Introduction This report is in response to Harold R. Denton's letter of September 17, 1979, on the subject of " Potential Unreviewed Safety Question on Interaction Between Non-Safety Grade Systems and Safety Grade Systems."

It is intended to serve as a response to the concerns listed in Information Notice 79-22 and to fulfill the cocmitment made during our meeting with your staff on September 20, 1979.

During that meeting, we committed to:

Evaluate impact on licensing basis accident analyses due to consequential environmental effects on non-safety grade control systems.

Items that will be considered include:

Identify licensing basis accidents which cause an adverse environment for each plant.

Define Safety Analysis inputs and responses used during licensing basis accidents.

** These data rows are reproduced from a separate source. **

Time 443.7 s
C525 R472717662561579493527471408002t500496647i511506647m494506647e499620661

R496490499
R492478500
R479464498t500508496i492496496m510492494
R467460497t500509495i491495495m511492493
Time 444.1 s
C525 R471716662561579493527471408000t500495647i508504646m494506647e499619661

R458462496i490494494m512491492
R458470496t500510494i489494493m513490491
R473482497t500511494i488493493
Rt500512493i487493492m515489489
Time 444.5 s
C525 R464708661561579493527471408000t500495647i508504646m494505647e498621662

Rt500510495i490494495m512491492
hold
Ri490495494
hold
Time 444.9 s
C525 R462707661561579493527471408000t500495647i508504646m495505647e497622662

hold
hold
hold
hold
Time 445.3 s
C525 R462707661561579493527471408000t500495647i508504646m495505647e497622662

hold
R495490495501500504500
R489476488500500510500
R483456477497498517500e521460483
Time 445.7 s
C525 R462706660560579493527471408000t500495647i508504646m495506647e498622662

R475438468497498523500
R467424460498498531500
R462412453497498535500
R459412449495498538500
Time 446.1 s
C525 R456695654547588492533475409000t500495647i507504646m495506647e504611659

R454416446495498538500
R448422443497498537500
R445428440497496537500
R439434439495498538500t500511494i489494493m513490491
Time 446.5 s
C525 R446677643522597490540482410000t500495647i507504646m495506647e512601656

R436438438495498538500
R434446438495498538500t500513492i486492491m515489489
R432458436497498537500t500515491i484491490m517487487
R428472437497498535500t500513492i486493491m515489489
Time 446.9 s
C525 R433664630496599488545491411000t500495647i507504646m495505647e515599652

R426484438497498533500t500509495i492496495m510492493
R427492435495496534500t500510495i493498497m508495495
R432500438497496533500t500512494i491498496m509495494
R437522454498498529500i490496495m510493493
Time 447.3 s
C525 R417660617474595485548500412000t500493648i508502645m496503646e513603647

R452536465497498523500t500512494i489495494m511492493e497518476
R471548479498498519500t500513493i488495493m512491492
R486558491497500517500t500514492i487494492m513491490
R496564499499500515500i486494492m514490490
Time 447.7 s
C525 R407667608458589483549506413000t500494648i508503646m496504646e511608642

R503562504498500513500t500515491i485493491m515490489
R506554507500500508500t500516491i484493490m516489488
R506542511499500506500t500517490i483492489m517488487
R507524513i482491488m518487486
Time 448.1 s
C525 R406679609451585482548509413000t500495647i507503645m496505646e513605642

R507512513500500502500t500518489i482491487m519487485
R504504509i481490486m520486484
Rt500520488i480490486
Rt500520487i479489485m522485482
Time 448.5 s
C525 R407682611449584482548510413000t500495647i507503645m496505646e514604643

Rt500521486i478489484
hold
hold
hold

Verify Safety Analysis conclusions or recommended actions justifying continued operation.

The scope of this response includes a confirmation that the plant's actual equipment actuation and performance are consistent with that used in the licensing basis analysis. A matrix of potential environmental effects on non-safety grade control systems is presented. Where non-safety grade equipment performance could be affected by the adverse environment, a safety assessment has been prepared. The safety assessment was used to define potential problems due to the effects of an adverse environment on non-safety grade control systems.

A justification for continued operation of the plant is provided based upon the safety assessments and risk evaluations. Work beyond the scope of the 20-day response and work to provide a more detailed assessment are included in recommended follow-up actions.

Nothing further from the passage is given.